The n-Category Café

Obstructions to n-Bundle Lifts Part II: The BIG Diagram

Posted by Urs Schreiber

In Obstructions for $n$-Bundle Lifts and Obstructions, Tangent Categories and Lie $N$-tegration I mentioned some aspects of how to use the differential version of $n$-transport in terms of “$n$-Cartan”-connections (described first here and now with more details in the section String- and Chern-Simons $n$-transport in the slide show of the same name) together with the usage of weak cokernels (see also this) gives a direct way to demonstrate that rationally (i.e. at the level of deRham cohomology, refining this to integral classes will take more work) the obstruction to lifting a $G$-bundle through a String-like extension

$$0 \to \Sigma^{n-1}u(1) \to g_\mu \to g \to 0$$

of the Lie algebra $g = \mathrm{Lie}(G)$ to the Baez-Crans type Lie $n$-algebra $g_\mu$ coming from a Lie algebra $(n+1)$-cocylce is given (rationally) by the characteristic deRham class of the $G$-bundle with respect to the invariant polynomial $k$ corresponding to $\mu$.

So for $g_\mu$ the String Lie 2-algebra this says that the obstruction of lifting a Spin-bundle to a String-bundle is given by the Pontryagin class of that bundle. (But this argument cannot distinguish, at the moment, the torsion components and hence does not see the distinction between the Pontryagin class $p_1$ of the underlying $SO(n)$-bundle and the true class $\frac{1}{2}p_1$ of the $\mathrm{Spin}(n)$-bundle.)

While the essential diagram can be seen in section String and Chern-Simons $n$-Transport, subsection Obstructing $n$-bundles: differential picture, I had mentioned a big hand-drawn diagram which also contains all the details for how to exactly evaluate all the arrows as morphisms of the Koszul-dual quasi-free differential algebras.

This here is to provide this big diagram, in case anyone is interested.

Diagram illustrating String-like lifts and their Chern-Simons-like obstructions (beware: 6 MB)

This was drawn while I visited Hisham Sati in Yale. With Danny we are working on a generalization of this statement, which however I am not allowed to mention in public for the moment.
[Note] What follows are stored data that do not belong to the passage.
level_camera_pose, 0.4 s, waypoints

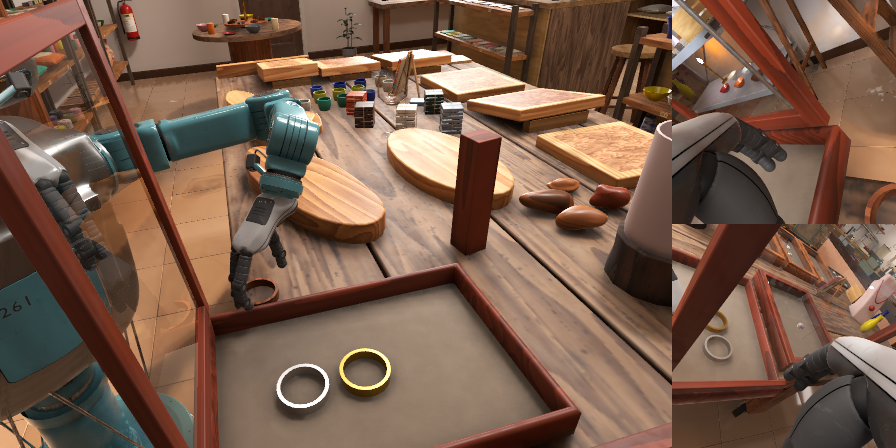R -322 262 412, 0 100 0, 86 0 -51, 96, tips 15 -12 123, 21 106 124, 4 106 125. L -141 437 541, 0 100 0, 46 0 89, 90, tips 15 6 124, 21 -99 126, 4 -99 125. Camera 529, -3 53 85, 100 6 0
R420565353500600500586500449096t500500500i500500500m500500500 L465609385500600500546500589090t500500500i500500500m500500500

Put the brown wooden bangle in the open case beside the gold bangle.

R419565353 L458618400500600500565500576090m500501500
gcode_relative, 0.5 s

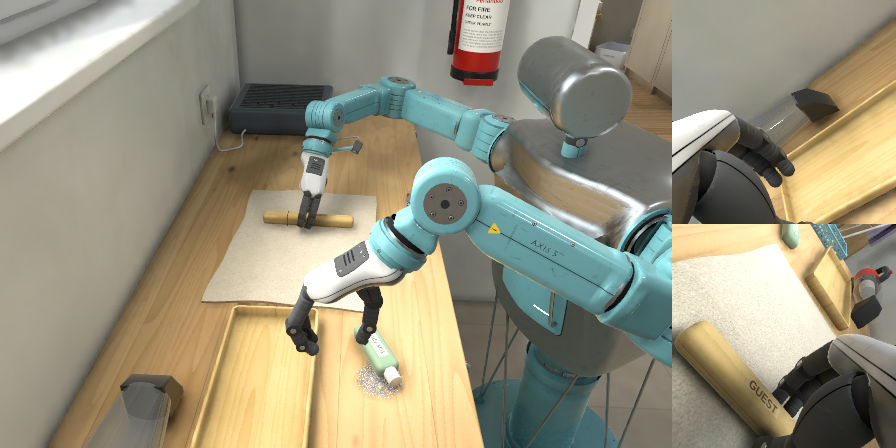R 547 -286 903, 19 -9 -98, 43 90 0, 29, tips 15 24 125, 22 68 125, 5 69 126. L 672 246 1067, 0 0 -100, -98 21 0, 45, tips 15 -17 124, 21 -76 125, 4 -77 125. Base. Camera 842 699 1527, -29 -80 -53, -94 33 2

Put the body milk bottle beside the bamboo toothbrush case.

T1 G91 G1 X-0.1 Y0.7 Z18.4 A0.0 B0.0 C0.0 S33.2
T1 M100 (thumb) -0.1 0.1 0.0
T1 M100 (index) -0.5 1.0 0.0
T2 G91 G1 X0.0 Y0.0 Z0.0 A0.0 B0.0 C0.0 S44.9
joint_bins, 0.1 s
Recall that the main idea is this:

Given a principal $n$-transport for the $n$-group $B$ and/or the corresponding $n$-Cartan connection for the corresponding Lie $n$-algebra, and given a sequence

$$K \to G \stackrel{t}{\to} B$$

of Lie $n$-groups and/or Lie $n$-algebras, we ask whether and when we may lift the transport with values in $B$ to a transport with values in $G$.

To determine this, we compute the postcomposition of the $n$-transport with the cokernel of $t$. The nontriviality of this should be the obstruction to the lift.

Since we are dealing with higher stuff, we want to be sophisticated about this cokernel.

The idea is to first form the mapping cone $(K \to G)$, use that this is equivalent to $B$, and then compute the cokernel of the inclusion $G \hookrightarrow (K \to G)$.

At least for the case at hand, String-like extensions, that’s tractable and leads to the described result.